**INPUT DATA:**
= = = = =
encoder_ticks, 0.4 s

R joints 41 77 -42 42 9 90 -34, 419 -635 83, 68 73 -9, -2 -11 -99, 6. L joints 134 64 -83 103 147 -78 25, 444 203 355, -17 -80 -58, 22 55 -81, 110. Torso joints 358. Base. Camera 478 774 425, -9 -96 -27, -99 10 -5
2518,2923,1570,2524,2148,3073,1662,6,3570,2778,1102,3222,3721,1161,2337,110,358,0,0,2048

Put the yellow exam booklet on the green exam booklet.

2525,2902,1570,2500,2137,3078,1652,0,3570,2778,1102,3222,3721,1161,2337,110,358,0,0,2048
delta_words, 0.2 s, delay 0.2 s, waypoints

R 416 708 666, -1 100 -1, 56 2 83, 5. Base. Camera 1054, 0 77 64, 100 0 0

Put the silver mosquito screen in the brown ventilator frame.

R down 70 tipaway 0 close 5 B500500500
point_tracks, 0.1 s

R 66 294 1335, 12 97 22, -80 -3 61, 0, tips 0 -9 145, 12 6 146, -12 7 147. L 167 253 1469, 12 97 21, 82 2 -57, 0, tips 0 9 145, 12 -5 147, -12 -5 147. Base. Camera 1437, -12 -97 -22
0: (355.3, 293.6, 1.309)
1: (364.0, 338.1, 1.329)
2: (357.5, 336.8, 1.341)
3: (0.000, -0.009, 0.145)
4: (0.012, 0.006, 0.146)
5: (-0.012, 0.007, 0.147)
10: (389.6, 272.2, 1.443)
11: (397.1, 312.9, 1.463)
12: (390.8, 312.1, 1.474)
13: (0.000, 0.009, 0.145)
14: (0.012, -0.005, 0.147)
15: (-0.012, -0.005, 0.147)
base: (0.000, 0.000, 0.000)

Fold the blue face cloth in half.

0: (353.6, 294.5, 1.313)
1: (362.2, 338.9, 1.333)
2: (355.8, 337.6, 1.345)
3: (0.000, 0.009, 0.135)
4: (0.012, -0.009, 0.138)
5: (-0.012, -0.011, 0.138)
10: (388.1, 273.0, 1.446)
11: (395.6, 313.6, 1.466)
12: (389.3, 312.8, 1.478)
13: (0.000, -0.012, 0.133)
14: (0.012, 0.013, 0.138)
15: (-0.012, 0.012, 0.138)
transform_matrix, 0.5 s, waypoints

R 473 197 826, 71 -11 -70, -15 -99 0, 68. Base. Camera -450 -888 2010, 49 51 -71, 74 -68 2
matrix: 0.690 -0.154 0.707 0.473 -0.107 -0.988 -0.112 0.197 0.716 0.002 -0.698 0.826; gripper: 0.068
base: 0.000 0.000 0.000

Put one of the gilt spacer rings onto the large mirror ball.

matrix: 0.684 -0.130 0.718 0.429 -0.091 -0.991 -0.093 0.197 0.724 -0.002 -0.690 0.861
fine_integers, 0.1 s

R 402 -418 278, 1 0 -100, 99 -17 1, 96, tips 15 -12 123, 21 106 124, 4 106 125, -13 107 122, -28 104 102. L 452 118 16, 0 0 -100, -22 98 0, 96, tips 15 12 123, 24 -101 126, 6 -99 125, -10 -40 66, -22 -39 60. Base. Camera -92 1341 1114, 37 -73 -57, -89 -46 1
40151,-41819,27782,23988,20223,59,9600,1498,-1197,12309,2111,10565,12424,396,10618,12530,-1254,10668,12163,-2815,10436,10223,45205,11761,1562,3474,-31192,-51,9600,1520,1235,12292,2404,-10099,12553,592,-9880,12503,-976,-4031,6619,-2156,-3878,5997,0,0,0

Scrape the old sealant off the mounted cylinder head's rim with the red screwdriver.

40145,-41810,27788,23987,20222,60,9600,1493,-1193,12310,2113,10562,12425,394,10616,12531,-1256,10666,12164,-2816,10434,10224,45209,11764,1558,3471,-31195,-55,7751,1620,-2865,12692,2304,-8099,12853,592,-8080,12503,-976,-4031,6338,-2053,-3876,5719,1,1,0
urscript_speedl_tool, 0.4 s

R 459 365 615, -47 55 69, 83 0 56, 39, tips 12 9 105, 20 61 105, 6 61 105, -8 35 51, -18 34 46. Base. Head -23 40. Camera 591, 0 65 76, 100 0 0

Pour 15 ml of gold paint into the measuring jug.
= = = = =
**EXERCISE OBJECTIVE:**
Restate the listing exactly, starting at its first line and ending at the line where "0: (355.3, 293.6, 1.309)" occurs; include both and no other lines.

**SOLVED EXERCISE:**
encoder_ticks, 0.4 s

R joints 41 77 -42 42 9 90 -34, 419 -635 83, 68 73 -9, -2 -11 -99, 6. L joints 134 64 -83 103 147 -78 25, 444 203 355, -17 -80 -58, 22 55 -81, 110. Torso joints 358. Base. Camera 478 774 425, -9 -96 -27, -99 10 -5
2518,2923,1570,2524,2148,3073,1662,6,3570,2778,1102,3222,3721,1161,2337,110,358,0,0,2048

Put the yellow exam booklet on the green exam booklet.

2525,2902,1570,2500,2137,3078,1652,0,3570,2778,1102,3222,3721,1161,2337,110,358,0,0,2048
delta_words, 0.2 s, delay 0.2 s, waypoints

R 416 708 666, -1 100 -1, 56 2 83, 5. Base. Camera 1054, 0 77 64, 100 0 0

Put the silver mosquito screen in the brown ventilator frame.

R down 70 tipaway 0 close 5 B500500500
point_tracks, 0.1 s

R 66 294 1335, 12 97 22, -80 -3 61, 0, tips 0 -9 145, 12 6 146, -12 7 147. L 167 253 1469, 12 97 21, 82 2 -57, 0, tips 0 9 145, 12 -5 147, -12 -5 147. Base. Camera 1437, -12 -97 -22
0: (355.3, 293.6, 1.309)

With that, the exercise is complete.